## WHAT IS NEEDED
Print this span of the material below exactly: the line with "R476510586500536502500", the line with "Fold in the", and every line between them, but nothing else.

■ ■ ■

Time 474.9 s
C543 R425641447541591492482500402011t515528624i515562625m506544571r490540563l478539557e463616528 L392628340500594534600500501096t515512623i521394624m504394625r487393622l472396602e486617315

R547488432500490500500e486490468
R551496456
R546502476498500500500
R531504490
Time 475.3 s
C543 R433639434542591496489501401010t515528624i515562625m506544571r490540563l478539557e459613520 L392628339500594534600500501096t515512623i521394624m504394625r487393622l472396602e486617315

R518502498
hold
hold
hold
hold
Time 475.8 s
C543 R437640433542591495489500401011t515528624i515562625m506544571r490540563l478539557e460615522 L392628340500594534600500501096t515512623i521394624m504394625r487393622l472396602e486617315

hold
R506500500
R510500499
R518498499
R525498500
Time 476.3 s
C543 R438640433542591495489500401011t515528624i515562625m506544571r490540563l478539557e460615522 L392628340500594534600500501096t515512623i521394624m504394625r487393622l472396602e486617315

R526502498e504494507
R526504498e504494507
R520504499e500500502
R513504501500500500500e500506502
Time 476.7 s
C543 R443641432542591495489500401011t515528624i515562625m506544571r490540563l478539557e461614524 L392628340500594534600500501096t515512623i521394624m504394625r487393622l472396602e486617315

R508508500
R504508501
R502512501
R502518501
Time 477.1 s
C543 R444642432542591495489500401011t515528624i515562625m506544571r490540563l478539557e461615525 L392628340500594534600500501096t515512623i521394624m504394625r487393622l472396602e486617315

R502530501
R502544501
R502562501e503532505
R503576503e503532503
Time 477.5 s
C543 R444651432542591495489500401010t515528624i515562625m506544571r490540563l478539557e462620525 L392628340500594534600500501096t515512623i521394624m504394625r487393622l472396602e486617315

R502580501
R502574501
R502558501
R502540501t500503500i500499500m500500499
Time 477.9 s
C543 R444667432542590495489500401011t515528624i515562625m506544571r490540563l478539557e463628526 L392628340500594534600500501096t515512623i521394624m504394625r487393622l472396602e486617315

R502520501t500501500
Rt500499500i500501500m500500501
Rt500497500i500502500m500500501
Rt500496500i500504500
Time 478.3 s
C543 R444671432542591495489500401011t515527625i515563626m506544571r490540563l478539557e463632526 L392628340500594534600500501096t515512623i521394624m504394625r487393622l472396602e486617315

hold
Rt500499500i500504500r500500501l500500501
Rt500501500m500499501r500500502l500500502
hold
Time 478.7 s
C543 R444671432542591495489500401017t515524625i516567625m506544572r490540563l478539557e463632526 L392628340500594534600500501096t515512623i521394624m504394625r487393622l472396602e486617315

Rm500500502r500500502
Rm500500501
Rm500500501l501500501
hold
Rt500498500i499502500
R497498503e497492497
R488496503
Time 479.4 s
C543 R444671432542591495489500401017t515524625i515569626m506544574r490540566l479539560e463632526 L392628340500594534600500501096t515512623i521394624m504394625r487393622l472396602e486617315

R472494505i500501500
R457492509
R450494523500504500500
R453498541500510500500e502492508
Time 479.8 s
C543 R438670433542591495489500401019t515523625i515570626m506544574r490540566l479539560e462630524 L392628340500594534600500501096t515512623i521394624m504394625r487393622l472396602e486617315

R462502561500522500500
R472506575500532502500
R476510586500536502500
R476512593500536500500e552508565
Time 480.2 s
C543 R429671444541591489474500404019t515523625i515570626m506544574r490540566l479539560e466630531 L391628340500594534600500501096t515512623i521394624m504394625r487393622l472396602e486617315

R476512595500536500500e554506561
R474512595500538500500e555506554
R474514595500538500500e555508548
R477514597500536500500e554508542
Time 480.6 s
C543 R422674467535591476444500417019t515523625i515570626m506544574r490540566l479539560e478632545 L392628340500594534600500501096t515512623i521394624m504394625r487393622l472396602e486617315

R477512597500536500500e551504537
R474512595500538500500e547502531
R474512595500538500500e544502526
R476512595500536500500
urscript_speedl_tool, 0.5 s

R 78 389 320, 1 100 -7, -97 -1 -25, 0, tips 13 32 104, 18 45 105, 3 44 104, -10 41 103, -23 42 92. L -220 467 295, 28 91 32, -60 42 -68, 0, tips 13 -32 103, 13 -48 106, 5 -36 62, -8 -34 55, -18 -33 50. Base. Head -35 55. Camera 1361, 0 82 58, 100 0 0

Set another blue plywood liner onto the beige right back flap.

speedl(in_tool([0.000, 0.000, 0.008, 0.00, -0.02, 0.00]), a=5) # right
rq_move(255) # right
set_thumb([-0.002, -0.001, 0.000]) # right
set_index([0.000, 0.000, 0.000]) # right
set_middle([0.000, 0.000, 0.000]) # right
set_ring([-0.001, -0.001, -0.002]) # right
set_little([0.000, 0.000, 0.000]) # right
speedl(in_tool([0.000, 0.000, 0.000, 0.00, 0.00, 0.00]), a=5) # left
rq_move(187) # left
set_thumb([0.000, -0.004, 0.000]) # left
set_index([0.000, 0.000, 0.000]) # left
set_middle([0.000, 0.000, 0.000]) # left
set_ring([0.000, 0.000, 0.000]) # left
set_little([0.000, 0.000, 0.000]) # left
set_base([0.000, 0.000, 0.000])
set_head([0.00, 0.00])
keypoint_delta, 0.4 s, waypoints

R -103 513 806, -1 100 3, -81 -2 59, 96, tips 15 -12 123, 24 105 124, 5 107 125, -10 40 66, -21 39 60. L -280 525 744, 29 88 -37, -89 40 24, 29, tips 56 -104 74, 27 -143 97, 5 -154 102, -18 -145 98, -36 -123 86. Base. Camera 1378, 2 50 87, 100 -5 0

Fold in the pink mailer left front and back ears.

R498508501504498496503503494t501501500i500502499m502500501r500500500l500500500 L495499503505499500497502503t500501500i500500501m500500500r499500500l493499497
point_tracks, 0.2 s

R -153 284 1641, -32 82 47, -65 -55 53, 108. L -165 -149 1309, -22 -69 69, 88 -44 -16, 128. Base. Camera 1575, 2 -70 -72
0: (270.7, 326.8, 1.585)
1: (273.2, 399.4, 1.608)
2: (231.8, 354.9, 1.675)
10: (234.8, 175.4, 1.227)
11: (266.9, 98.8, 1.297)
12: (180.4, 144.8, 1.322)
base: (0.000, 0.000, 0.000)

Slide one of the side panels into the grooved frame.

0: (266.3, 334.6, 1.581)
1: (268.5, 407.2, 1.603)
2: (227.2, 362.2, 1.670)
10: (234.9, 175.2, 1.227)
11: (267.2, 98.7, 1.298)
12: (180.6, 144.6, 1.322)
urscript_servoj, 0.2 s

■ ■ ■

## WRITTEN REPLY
R476510586500536502500
R476512593500536500500e552508565
Time 480.2 s
C543 R429671444541591489474500404019t515523625i515570626m506544574r490540566l479539560e466630531 L391628340500594534600500501096t515512623i521394624m504394625r487393622l472396602e486617315

R476512595500536500500e554506561
R474512595500538500500e555506554
R474514595500538500500e555508548
R477514597500536500500e554508542
Time 480.6 s
C543 R422674467535591476444500417019t515523625i515570626m506544574r490540566l479539560e478632545 L392628340500594534600500501096t515512623i521394624m504394625r487393622l472396602e486617315

R477512597500536500500e551504537
R474512595500538500500e547502531
R474512595500538500500e544502526
R476512595500536500500
urscript_speedl_tool, 0.5 s

R 78 389 320, 1 100 -7, -97 -1 -25, 0, tips 13 32 104, 18 45 105, 3 44 104, -10 41 103, -23 42 92. L -220 467 295, 28 91 32, -60 42 -68, 0, tips 13 -32 103, 13 -48 106, 5 -36 62, -8 -34 55, -18 -33 50. Base. Head -35 55. Camera 1361, 0 82 58, 100 0 0

Set another blue plywood liner onto the beige right back flap.

speedl(in_tool([0.000, 0.000, 0.008, 0.00, -0.02, 0.00]), a=5) # right
rq_move(255) # right
set_thumb([-0.002, -0.001, 0.000]) # right
set_index([0.000, 0.000, 0.000]) # right
set_middle([0.000, 0.000, 0.000]) # right
set_ring([-0.001, -0.001, -0.002]) # right
set_little([0.000, 0.000, 0.000]) # right
speedl(in_tool([0.000, 0.000, 0.000, 0.00, 0.00, 0.00]), a=5) # left
rq_move(187) # left
set_thumb([0.000, -0.004, 0.000]) # left
set_index([0.000, 0.000, 0.000]) # left
set_middle([0.000, 0.000, 0.000]) # left
set_ring([0.000, 0.000, 0.000]) # left
set_little([0.000, 0.000, 0.000]) # left
set_base([0.000, 0.000, 0.000])
set_head([0.00, 0.00])
keypoint_delta, 0.4 s, waypoints

R -103 513 806, -1 100 3, -81 -2 59, 96, tips 15 -12 123, 24 105 124, 5 107 125, -10 40 66, -21 39 60. L -280 525 744, 29 88 -37, -89 40 24, 29, tips 56 -104 74, 27 -143 97, 5 -154 102, -18 -145 98, -36 -123 86. Base. Camera 1378, 2 50 87, 100 -5 0

Fold in the pink mailer left front and back ears.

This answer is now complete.